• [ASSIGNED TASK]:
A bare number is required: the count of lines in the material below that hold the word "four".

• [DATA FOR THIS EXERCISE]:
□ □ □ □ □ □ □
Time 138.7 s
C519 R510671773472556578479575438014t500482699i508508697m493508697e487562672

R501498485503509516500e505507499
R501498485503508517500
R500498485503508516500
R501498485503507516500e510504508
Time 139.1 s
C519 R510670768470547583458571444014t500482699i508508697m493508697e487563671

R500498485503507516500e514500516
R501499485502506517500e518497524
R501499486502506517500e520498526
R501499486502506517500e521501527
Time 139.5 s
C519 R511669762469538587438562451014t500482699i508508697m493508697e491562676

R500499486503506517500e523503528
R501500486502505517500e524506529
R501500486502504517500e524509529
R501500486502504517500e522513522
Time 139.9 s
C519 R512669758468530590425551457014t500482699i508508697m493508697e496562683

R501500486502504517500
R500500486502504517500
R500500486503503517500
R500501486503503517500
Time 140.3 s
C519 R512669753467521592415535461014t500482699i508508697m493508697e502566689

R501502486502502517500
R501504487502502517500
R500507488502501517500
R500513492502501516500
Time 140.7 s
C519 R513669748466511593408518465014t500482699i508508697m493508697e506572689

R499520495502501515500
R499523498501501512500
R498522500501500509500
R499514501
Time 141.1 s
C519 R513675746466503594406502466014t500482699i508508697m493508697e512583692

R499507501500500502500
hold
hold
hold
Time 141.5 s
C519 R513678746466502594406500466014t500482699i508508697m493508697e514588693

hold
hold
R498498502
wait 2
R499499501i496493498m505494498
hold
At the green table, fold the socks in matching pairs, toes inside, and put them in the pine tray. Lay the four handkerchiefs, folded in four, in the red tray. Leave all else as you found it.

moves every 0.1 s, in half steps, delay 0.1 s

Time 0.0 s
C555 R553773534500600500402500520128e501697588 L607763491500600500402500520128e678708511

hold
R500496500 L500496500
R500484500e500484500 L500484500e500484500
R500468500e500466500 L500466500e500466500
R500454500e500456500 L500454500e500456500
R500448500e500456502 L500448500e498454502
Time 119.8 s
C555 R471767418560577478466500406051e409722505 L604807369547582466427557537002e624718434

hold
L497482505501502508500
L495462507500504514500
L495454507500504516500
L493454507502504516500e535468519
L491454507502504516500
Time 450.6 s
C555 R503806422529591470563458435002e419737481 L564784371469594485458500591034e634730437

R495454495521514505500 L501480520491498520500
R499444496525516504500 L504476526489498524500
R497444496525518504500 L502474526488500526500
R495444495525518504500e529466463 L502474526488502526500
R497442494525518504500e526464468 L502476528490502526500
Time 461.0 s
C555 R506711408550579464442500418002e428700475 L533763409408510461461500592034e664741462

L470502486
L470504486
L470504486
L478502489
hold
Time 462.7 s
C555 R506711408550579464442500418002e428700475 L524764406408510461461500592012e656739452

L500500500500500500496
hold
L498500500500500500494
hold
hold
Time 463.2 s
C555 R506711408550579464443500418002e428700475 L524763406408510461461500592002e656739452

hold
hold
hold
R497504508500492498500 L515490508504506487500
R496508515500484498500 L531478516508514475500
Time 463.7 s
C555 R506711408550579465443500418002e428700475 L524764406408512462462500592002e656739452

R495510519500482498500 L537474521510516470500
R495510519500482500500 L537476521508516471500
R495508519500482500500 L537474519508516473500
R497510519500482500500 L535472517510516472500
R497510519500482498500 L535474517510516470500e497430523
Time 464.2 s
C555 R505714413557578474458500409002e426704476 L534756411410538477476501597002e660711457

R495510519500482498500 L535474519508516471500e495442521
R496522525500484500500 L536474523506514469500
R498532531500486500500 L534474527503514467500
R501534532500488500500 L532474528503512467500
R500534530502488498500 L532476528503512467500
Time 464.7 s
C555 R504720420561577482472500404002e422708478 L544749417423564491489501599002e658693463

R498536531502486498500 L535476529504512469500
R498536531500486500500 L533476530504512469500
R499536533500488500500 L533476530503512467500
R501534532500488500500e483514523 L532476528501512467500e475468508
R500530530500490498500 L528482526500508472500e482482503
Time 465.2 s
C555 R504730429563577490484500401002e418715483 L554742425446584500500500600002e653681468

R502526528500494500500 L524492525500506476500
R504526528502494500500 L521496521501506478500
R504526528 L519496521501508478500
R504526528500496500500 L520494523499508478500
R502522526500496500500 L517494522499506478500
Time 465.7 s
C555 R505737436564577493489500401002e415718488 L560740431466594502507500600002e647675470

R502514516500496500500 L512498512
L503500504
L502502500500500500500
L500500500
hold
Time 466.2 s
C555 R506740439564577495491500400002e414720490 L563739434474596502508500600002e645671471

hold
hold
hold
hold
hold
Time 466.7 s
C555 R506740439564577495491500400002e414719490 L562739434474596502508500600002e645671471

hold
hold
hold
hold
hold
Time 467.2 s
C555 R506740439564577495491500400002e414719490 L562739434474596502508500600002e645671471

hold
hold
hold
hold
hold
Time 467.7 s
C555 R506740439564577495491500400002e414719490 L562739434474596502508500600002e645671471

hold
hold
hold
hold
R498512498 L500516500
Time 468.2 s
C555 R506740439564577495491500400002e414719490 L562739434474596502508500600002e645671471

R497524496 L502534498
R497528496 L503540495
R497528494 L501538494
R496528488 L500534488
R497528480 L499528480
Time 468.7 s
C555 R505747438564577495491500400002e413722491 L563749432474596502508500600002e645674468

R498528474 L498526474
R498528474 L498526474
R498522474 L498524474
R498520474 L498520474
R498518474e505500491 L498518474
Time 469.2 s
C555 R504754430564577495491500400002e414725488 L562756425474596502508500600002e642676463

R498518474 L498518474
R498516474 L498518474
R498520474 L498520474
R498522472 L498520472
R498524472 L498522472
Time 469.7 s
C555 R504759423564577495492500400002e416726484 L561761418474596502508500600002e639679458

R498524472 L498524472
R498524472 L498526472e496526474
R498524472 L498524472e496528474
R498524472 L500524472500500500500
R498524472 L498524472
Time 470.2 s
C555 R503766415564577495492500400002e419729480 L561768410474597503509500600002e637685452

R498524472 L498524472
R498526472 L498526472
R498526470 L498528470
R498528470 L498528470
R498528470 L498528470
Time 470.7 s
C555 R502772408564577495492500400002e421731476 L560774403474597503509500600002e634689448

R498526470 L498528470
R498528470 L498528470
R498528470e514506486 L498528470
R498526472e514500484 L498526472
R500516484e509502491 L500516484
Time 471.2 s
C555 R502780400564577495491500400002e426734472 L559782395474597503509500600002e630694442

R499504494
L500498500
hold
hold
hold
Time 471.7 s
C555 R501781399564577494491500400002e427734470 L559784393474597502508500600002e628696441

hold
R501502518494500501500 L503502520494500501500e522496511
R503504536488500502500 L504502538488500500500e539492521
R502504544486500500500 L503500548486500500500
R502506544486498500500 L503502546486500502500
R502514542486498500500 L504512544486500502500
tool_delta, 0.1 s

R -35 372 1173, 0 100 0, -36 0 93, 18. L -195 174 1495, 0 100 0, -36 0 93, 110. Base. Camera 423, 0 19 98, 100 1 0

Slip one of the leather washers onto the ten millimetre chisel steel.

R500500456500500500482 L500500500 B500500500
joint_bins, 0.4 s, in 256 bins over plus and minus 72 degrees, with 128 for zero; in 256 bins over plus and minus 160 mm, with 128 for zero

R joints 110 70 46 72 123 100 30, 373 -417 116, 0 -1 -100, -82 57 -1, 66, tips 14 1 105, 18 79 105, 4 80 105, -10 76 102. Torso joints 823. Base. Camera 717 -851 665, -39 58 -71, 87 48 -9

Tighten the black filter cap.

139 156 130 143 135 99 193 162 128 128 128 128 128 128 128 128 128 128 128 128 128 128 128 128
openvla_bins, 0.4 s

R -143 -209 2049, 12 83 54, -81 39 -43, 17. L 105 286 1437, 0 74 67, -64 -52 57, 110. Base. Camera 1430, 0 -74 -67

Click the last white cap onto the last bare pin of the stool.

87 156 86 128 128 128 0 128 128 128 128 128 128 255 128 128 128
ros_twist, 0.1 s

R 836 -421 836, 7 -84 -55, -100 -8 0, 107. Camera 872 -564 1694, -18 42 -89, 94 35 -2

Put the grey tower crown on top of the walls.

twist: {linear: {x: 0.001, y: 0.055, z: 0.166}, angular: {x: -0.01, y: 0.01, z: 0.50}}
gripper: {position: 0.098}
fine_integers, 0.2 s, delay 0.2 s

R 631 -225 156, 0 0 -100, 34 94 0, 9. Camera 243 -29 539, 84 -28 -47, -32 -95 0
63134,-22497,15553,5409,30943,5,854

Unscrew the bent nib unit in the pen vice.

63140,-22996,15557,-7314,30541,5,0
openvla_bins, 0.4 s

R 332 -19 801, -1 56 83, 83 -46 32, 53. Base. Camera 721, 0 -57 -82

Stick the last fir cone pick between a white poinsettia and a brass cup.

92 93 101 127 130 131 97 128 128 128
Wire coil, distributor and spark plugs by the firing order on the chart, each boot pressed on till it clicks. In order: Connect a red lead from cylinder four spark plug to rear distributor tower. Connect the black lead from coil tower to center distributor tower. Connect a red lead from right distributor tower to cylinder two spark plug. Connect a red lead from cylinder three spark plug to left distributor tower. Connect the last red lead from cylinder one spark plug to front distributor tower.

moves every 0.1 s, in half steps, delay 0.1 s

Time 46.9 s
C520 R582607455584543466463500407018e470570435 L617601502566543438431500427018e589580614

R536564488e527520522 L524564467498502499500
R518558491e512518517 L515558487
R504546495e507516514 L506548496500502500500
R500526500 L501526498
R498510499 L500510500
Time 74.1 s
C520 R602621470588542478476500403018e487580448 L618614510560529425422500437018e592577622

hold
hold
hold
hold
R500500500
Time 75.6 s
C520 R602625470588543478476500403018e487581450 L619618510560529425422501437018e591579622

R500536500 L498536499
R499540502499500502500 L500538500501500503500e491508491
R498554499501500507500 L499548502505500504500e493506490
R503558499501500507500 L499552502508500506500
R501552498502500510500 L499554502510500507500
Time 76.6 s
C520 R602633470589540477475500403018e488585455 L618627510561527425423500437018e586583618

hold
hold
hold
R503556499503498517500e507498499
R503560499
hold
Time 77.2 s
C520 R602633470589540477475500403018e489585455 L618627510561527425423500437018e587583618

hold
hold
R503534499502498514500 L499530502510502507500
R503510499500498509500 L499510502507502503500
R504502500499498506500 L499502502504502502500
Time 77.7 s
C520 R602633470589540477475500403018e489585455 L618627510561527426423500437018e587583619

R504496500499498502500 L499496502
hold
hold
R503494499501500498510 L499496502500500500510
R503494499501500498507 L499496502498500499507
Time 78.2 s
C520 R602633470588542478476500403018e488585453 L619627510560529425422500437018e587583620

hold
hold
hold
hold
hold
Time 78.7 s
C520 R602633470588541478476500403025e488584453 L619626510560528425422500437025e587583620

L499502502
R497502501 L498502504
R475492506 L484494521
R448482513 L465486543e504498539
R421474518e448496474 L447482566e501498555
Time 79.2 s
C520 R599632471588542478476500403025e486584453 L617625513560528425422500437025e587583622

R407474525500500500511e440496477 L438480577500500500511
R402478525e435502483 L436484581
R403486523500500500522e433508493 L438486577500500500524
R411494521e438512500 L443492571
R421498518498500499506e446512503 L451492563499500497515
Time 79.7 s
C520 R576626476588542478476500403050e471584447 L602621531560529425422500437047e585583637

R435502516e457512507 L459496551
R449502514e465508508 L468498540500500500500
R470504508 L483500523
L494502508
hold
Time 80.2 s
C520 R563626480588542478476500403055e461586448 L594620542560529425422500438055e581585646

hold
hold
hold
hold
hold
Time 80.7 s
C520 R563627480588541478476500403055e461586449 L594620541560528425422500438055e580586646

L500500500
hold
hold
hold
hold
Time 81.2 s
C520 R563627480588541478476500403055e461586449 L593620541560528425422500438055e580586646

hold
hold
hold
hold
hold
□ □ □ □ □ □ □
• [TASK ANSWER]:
2